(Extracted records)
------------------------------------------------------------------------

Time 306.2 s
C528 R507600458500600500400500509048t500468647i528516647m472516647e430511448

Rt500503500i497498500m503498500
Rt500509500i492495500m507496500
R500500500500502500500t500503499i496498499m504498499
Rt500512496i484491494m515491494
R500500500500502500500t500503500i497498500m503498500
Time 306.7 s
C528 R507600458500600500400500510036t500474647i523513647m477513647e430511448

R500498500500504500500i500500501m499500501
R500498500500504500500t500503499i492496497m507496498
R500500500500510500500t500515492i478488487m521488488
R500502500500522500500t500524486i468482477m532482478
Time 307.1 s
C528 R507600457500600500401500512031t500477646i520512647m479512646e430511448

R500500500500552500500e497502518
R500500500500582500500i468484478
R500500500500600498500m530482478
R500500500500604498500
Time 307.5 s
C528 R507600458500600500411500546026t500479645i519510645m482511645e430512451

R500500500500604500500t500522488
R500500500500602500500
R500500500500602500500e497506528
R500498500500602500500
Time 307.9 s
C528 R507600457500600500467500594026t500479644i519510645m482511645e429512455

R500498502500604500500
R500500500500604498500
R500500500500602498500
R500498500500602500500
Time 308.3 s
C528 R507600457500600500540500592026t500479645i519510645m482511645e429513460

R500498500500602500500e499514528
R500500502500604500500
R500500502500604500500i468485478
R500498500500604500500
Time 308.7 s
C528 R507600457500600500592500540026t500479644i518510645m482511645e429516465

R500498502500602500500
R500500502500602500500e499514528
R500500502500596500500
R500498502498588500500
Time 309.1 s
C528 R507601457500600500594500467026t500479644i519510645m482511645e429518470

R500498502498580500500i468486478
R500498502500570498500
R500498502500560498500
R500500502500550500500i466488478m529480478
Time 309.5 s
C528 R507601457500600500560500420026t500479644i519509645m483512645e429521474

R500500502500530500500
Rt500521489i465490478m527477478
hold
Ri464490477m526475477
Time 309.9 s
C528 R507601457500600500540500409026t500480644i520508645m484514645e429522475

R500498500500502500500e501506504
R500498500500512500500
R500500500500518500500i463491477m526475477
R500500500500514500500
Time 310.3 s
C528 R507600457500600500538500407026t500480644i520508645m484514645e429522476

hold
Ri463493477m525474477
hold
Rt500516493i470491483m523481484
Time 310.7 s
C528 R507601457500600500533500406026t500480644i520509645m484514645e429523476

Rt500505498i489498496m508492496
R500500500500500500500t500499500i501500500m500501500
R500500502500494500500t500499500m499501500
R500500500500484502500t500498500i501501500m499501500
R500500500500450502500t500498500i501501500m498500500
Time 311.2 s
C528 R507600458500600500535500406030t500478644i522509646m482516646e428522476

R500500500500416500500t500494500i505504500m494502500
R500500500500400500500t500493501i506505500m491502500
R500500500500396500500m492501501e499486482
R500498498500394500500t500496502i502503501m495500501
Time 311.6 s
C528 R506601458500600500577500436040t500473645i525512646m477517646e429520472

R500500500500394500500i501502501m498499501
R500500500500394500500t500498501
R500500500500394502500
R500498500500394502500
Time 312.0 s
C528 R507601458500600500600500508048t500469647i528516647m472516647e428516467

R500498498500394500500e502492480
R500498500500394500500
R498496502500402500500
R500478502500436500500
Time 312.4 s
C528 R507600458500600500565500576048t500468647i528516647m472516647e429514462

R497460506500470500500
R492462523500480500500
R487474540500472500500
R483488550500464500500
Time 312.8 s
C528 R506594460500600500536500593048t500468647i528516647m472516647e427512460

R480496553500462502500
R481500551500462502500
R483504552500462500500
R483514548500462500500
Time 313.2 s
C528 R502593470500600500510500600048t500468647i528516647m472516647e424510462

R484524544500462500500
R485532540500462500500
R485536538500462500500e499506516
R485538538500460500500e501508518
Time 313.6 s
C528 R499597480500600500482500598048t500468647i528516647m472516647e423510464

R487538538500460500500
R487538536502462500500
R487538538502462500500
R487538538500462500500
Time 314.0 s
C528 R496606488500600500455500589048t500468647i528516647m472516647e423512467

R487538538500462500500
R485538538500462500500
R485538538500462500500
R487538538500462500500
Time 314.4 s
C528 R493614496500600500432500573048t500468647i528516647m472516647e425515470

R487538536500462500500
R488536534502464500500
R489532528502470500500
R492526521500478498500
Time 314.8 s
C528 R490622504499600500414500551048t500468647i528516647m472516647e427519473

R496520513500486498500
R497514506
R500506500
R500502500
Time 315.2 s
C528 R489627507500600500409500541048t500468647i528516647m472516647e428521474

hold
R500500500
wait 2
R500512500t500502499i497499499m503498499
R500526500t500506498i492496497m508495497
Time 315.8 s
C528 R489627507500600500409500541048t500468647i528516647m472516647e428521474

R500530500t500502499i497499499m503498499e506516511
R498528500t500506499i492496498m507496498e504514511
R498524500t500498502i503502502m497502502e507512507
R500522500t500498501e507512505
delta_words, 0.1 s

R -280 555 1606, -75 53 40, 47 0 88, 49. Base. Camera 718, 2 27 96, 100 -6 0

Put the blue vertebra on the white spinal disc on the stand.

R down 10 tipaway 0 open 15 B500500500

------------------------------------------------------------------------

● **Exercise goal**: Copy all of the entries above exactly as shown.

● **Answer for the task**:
Time 306.2 s
C528 R507600458500600500400500509048t500468647i528516647m472516647e430511448

Rt500503500i497498500m503498500
Rt500509500i492495500m507496500
R500500500500502500500t500503499i496498499m504498499
Rt500512496i484491494m515491494
R500500500500502500500t500503500i497498500m503498500
Time 306.7 s
C528 R507600458500600500400500510036t500474647i523513647m477513647e430511448

R500498500500504500500i500500501m499500501
R500498500500504500500t500503499i492496497m507496498
R500500500500510500500t500515492i478488487m521488488
R500502500500522500500t500524486i468482477m532482478
Time 307.1 s
C528 R507600457500600500401500512031t500477646i520512647m479512646e430511448

R500500500500552500500e497502518
R500500500500582500500i468484478
R500500500500600498500m530482478
R500500500500604498500
Time 307.5 s
C528 R507600458500600500411500546026t500479645i519510645m482511645e430512451

R500500500500604500500t500522488
R500500500500602500500
R500500500500602500500e497506528
R500498500500602500500
Time 307.9 s
C528 R507600457500600500467500594026t500479644i519510645m482511645e429512455

R500498502500604500500
R500500500500604498500
R500500500500602498500
R500498500500602500500
Time 308.3 s
C528 R507600457500600500540500592026t500479645i519510645m482511645e429513460

R500498500500602500500e499514528
R500500502500604500500
R500500502500604500500i468485478
R500498500500604500500
Time 308.7 s
C528 R507600457500600500592500540026t500479644i518510645m482511645e429516465

R500498502500602500500
R500500502500602500500e499514528
R500500502500596500500
R500498502498588500500
Time 309.1 s
C528 R507601457500600500594500467026t500479644i519510645m482511645e429518470

R500498502498580500500i468486478
R500498502500570498500
R500498502500560498500
R500500502500550500500i466488478m529480478
Time 309.5 s
C528 R507601457500600500560500420026t500479644i519509645m483512645e429521474

R500500502500530500500
Rt500521489i465490478m527477478
hold
Ri464490477m526475477
Time 309.9 s
C528 R507601457500600500540500409026t500480644i520508645m484514645e429522475

R500498500500502500500e501506504
R500498500500512500500
R500500500500518500500i463491477m526475477
R500500500500514500500
Time 310.3 s
C528 R507600457500600500538500407026t500480644i520508645m484514645e429522476

hold
Ri463493477m525474477
hold
Rt500516493i470491483m523481484
Time 310.7 s
C528 R507601457500600500533500406026t500480644i520509645m484514645e429523476

Rt500505498i489498496m508492496
R500500500500500500500t500499500i501500500m500501500
R500500502500494500500t500499500m499501500
R500500500500484502500t500498500i501501500m499501500
R500500500500450502500t500498500i501501500m498500500
Time 311.2 s
C528 R507600458500600500535500406030t500478644i522509646m482516646e428522476

R500500500500416500500t500494500i505504500m494502500
R500500500500400500500t500493501i506505500m491502500
R500500500500396500500m492501501e499486482
R500498498500394500500t500496502i502503501m495500501
Time 311.6 s
C528 R506601458500600500577500436040t500473645i525512646m477517646e429520472

R500500500500394500500i501502501m498499501
R500500500500394500500t500498501
R500500500500394502500
R500498500500394502500
Time 312.0 s
C528 R507601458500600500600500508048t500469647i528516647m472516647e428516467

R500498498500394500500e502492480
R500498500500394500500
R498496502500402500500
R500478502500436500500
Time 312.4 s
C528 R507600458500600500565500576048t500468647i528516647m472516647e429514462

R497460506500470500500
R492462523500480500500
R487474540500472500500
R483488550500464500500
Time 312.8 s
C528 R506594460500600500536500593048t500468647i528516647m472516647e427512460

R480496553500462502500
R481500551500462502500
R483504552500462500500
R483514548500462500500
Time 313.2 s
C528 R502593470500600500510500600048t500468647i528516647m472516647e424510462

R484524544500462500500
R485532540500462500500
R485536538500462500500e499506516
R485538538500460500500e501508518
Time 313.6 s
C528 R499597480500600500482500598048t500468647i528516647m472516647e423510464

R487538538500460500500
R487538536502462500500
R487538538502462500500
R487538538500462500500
Time 314.0 s
C528 R496606488500600500455500589048t500468647i528516647m472516647e423512467

R487538538500462500500
R485538538500462500500
R485538538500462500500
R487538538500462500500
Time 314.4 s
C528 R493614496500600500432500573048t500468647i528516647m472516647e425515470

R487538536500462500500
R488536534502464500500
R489532528502470500500
R492526521500478498500
Time 314.8 s
C528 R490622504499600500414500551048t500468647i528516647m472516647e427519473

R496520513500486498500
R497514506
R500506500
R500502500
Time 315.2 s
C528 R489627507500600500409500541048t500468647i528516647m472516647e428521474

hold
R500500500
wait 2
R500512500t500502499i497499499m503498499
R500526500t500506498i492496497m508495497
Time 315.8 s
C528 R489627507500600500409500541048t500468647i528516647m472516647e428521474

R500530500t500502499i497499499m503498499e506516511
R498528500t500506499i492496498m507496498e504514511
R498524500t500498502i503502502m497502502e507512507
R500522500t500498501e507512505
delta_words, 0.1 s

R -280 555 1606, -75 53 40, 47 0 88, 49. Base. Camera 718, 2 27 96, 100 -6 0

Put the blue vertebra on the white spinal disc on the stand.

R down 10 tipaway 0 open 15 B500500500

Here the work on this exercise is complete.